BURNING
*****
Director: Lee Chang-dong
Screenwriters: Lee Chang-dong and Oh Jung-mi, based on the short story Barn Burning by Haruki Murakami.
Principal cast:
Ah-in Yoo
Steven Yeun
Jong-seo Jun
Country: South Korea/Japan
Classification: M
Runtime: 148 mins.
Australian release date: 18 April 2019
Previewed at: Palace Central, Sydney, on 25 March 2019.

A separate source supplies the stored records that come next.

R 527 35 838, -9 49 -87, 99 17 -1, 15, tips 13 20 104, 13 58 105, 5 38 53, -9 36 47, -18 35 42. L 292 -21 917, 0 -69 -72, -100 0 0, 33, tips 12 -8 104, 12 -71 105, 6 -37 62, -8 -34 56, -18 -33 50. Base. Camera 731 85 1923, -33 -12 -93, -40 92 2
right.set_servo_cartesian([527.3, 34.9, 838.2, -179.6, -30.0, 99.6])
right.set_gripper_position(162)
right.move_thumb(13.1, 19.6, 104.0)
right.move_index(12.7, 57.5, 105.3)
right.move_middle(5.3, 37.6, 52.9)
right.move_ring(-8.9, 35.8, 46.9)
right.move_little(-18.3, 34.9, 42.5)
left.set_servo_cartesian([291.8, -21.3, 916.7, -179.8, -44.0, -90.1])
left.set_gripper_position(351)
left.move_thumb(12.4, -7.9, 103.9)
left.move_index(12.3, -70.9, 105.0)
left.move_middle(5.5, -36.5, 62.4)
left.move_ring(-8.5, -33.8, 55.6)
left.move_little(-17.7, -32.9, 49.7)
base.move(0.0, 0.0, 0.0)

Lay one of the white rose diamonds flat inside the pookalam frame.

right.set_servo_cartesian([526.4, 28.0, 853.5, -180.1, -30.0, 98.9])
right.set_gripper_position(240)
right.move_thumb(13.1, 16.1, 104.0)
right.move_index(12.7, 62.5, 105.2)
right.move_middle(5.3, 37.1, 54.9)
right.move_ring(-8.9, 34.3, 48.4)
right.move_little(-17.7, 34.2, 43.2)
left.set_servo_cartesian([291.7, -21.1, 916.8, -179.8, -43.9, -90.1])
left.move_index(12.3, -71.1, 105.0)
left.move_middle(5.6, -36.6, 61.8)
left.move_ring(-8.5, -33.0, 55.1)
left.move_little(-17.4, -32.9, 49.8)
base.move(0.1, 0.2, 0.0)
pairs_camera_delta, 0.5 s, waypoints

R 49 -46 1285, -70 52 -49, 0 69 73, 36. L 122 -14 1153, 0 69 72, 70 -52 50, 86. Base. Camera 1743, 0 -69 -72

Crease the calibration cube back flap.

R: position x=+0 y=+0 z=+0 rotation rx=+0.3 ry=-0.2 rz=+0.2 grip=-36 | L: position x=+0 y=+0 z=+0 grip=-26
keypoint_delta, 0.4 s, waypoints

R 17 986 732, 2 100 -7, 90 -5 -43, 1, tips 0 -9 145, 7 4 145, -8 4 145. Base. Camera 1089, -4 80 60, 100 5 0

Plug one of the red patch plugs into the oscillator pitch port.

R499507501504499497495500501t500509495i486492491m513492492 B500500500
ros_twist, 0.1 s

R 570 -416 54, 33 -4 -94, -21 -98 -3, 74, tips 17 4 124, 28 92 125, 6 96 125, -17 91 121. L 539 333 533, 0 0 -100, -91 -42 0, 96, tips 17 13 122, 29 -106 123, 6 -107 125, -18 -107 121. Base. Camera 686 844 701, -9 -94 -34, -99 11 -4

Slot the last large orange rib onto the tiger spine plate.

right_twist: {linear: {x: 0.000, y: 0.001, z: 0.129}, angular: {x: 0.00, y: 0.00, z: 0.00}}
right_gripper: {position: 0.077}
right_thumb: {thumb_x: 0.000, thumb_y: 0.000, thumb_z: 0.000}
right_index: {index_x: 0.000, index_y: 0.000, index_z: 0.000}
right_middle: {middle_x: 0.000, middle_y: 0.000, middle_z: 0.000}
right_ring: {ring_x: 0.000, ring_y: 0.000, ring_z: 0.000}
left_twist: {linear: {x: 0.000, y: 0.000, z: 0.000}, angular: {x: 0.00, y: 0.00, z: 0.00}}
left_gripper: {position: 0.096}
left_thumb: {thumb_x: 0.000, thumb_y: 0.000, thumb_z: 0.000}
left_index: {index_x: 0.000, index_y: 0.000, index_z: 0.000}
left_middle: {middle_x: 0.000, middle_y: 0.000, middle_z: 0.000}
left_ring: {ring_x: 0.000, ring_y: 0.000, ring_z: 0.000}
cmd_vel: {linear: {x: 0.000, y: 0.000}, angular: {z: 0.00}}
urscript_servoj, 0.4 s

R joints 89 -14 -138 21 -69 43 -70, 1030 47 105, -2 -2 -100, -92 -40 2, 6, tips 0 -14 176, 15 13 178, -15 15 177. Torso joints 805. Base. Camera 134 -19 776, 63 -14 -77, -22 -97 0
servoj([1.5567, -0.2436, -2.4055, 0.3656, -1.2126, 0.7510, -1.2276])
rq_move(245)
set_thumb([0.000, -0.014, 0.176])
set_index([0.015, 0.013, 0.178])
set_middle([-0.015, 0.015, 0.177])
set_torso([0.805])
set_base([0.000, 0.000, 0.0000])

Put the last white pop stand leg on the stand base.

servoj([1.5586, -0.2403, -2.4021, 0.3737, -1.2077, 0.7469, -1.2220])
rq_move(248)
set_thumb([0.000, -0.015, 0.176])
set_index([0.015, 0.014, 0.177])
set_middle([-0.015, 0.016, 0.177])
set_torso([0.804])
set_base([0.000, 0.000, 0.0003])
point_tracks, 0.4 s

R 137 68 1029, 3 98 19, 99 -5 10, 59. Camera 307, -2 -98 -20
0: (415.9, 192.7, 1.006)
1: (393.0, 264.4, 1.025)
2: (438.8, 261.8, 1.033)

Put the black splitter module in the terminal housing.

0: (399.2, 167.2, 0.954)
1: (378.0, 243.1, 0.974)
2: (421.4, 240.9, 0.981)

Burning is the first film from South Korean director/writer Lee Chang-dong since Poetry in 2010. It’s been a long time between drinks but his latest effort will certainly slake your thirst for his brand of quality, thoughtful cinema. It deservedly won the International Critics Award (the FIPRESCI Prize) at the 2018 Cannes Film Festival and has picked up many other awards at festivals around the world. It’s easy to see why. Loosely based on Barn Burning, a short story by the great Japanese author Haruki Murakami, which in turn was influenced by an eponymous work written by William Faulkner in 1939, Burning transposes the action to Seoul and the border region adjacent to North Korea, where two of the protagonists were born and raised. At times, you can hear the DPRK’s propaganda broadcasts in the background. It’s a netherworld in which you’re never quite sure where you stand, nor indeed understand clearly the motivations and actions of the main characters. Lee has an oblique, ambiguous way of regarding his subjects.
One day in Seoul, courier and wannabe author Jongsu (Ah-in Yoo) runs into a childhood friend from his hometown, Haemi (Jong-seo Jun), and soon develops a crush on the free-spirited young woman. So, when she announces that she is off to Africa for an encounter with the Kalahari Bushmen, he readily agrees to make daily visits to her apartment to feed her cat. When he drives to the airport to pick her up on her return, he is crushed and somewhat mystified to find that she is in the company of the suave, Jay Gatsby-like Ben (Steven Yeun). Ben’s an enigma - he’s obviously very rich but doesn’t appear to work, has a hyper-neat apartment in the city, and moves in a scene that is cultured, educated and wealthy - and Haemi is in thrall to him. He seems to have no history and is totally unlike anyone she and Jongsu have previously encountered, as they both come from impoverished, working-class backgrounds. The odd threesome starts to hang out together and Ben introduces his new acquaintances to marijuana, a product that is extremely hard to come by in South Korea. While stoned one day, he reveals a strange secret to Jongsu, and the frustrated writer’s world is turned upside-down. When, not long after, Haemi goes missing, Jongsu becomes obsessed with finding out what has happened to her, while Ben just says she was prone to doing things like that. Indeed, she once said to Jongsu, “I just want to disappear, like I never existed”.
Lee Chang-dong’s and Oh Jung-mi’s Burning screenplay smoulders (no pun intended). It unfolds slowly and inexorably, building to a fiery, dramatic climax. It’s an unusual concept. Oh explains, “I first met director Lee Chang-dong in the film school in 2010 and learned storytelling from him. He taught us that we do not come up with a good story, but rather come across it. Like living organisms, good stories wander around us, and if we have the [sic] discerning eyes, we would finally recognise them”. For five years, the writers kicked around various ideas but none of them stood out. “We couldn’t quite answer why they ‘had’ to be made into films. It felt as though we were going around in circles, looking for an uncharted road. Just when we were getting too weary from the waiting, we stumbled upon Haruki Murakami’s short story Barn Burning”. It’s a mysterious scenario in which nothing really happens - until it does - and you can see why it attracted Lee and Oh. It’s also highly cinematic and cinematographer Hong Kyung-pyo has admirably captured the strangeness of the landscape and the story. Wonderfully augmenting this unnerving plot is an unusual, original score by Mowg, aka Korean composer Lee Sung-hyun.
Another of the great strengths of Burning is the superb casting. The three leads are outstanding. Many people will recognise Steven Yeun from television’s The Walking Dead series and Bong Joon-ho’s Okja, and Ah-in Yoo is also well-known in the Korean film industry, but this is Jong-seo Jun’s debut performance and she’s a knockout. She beautifully portrays Haemi’s singular combination of innocence and boldness and, based on her skills on display here, has a big future in cinema. This masterful work is full of false leads, red herrings and a sense of never being quite sure what is illusory and what is real. Its measured pace is deceiving so pay attention because every detail counts; you’ll be amply rewarded. Lee’s film also raises issues about class distinction, genetic influence on behaviour, the questing uncertainty of youth, love, jealousy, anger and revenge. In short, the human condition. It’s a magnificent achievement and one of the best films of the year to date.